Stakeholders from across the political spectrum call for legislation to strengthen oversight of diagnostic tests

For nearly five decades, the Food and Drug Administration has taken a piecemeal regulatory approach to its review of in vitro diagnostic tests (known as IVDs), tools that countless patients rely on to identify the presence or risk of many serious diseases, including cancer, diabetes, cardiovascular disease, etc. Although commercially manufactured IVDs are required to meet the agency’s risk-based standards, tests performed and used in a single laboratory, called laboratory-developed tests (LDTs), are not. This disjointed framework puts Americans at risk of receiving inaccurate test results, which could lead them to continue with the wrong treatment or forfeit the right one.

The current surveillance system may have made sense in the 1970s, when Congress first authorized the FDA to regulate diagnostics. At that time, LDTs ​​were used for rare diseases and on specific populations for which commercially manufactured tests were not available. But since then, the LDT industry has grown from giant stepmaking the current 45-year-old regulatory framework inadequate when it comes to protecting today’s patients.

Lawmakers across the aisle, as well as stakeholders in public health and patient advocacy as well as in the lab industry, all share the concern that the current surveillance system is insufficient. In recent months, many have publicly expressed support for bipartisan legislation, known as Advanced IVCT Development Accuracy Verification Act (VALID)that would unify the regulation of all diagnostic tests – a great start to creating a risk-based review system that delivers reliable IVDs to patients.

Below are selected citations in support of the VALID Act.

Senator Michael Bennet (D-CO)

“We need to ensure that all diagnostics developers, inside and outside laboratories, are held to the same analytical and clinical standards that responsible companies already adhere to. … The VALID Act would hold test developers accountable and protect patients by establishing a new risk-based regulatory process at the FDA that ensures patients and their providers receive safe and accurate information about their health.

Representative Larry Bucshon (R-IN)

“Congress needs to provide certainty, and that’s what we’re trying to accomplish through the bipartisan, bicameral VALID Act. We strive to assure patients that their test results are clinically accurate and to provide physicians with confidence that the tests they administer and upon which they make health care decisions are accurate.

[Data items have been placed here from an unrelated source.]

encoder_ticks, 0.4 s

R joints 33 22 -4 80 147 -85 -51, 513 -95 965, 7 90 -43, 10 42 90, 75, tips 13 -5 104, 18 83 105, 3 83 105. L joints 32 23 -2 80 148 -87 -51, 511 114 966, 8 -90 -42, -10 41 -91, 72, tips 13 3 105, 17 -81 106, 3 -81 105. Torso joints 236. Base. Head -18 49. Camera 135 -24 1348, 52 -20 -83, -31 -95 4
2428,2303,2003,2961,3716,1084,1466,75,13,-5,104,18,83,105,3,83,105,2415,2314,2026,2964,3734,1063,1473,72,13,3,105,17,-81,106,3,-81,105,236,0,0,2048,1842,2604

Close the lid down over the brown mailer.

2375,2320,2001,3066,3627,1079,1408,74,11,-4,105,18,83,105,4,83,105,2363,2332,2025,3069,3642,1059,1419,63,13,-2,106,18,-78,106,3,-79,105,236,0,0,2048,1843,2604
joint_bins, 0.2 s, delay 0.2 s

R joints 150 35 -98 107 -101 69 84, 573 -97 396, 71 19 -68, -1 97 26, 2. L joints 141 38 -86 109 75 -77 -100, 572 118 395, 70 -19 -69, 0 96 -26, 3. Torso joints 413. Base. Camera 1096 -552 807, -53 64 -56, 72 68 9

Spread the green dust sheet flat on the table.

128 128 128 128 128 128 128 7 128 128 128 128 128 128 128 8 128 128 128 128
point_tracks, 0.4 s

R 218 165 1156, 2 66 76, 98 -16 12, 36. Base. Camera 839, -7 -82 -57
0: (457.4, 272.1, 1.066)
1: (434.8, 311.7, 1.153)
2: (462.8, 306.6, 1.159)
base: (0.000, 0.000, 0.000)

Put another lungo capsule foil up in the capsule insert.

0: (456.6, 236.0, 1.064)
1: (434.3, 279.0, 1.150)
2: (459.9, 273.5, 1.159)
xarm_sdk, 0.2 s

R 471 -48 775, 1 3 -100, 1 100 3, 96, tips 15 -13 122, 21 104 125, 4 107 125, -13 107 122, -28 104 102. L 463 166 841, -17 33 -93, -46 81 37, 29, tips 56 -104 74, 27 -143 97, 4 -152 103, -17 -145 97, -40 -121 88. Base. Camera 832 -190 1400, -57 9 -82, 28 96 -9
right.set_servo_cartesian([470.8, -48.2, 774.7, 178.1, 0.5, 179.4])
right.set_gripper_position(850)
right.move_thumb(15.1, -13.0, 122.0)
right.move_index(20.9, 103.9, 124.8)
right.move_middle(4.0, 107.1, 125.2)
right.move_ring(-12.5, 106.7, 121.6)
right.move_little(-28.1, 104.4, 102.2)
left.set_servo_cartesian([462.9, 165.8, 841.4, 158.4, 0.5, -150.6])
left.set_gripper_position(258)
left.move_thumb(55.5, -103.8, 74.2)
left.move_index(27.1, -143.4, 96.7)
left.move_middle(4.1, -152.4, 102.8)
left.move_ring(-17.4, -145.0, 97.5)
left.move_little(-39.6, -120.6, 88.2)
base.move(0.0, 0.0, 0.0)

Patrick Godbey, MD, president of the College of American Pathologists (CAP)

“[The VALID Act] provides the most viable legislative path to consensus on the oversight of laboratory-developed tests. A legislative approach to LDT oversight must leverage existing processes to maintain safe and reliable testing for today’s patients without stifling future testing innovation. CAP looks forward to discussing the latest version of the VALID Act with the bill’s sponsors, other members of Congress, groups representing patients and other physicians, the U.S. Food and Drug Administration, and the White House as the proposal moves forward.

Julie Khani, President of the American Clinical Laboratory Association

“As illustrated by the COVID-19 pandemic, a clear and agile regulatory framework with pathways that do not necessarily impose regulatory burdens on test development is essential for public health and patient care. To better serve patients, companies need clarity and certainty in the regulatory environment. This certainty is essential to encourage innovation and the next generation of cutting-edge technologies, and to support patients’ continued access to accurate and reliable laboratory-developed tests needed to diagnose, monitor and optimize treatment of disease.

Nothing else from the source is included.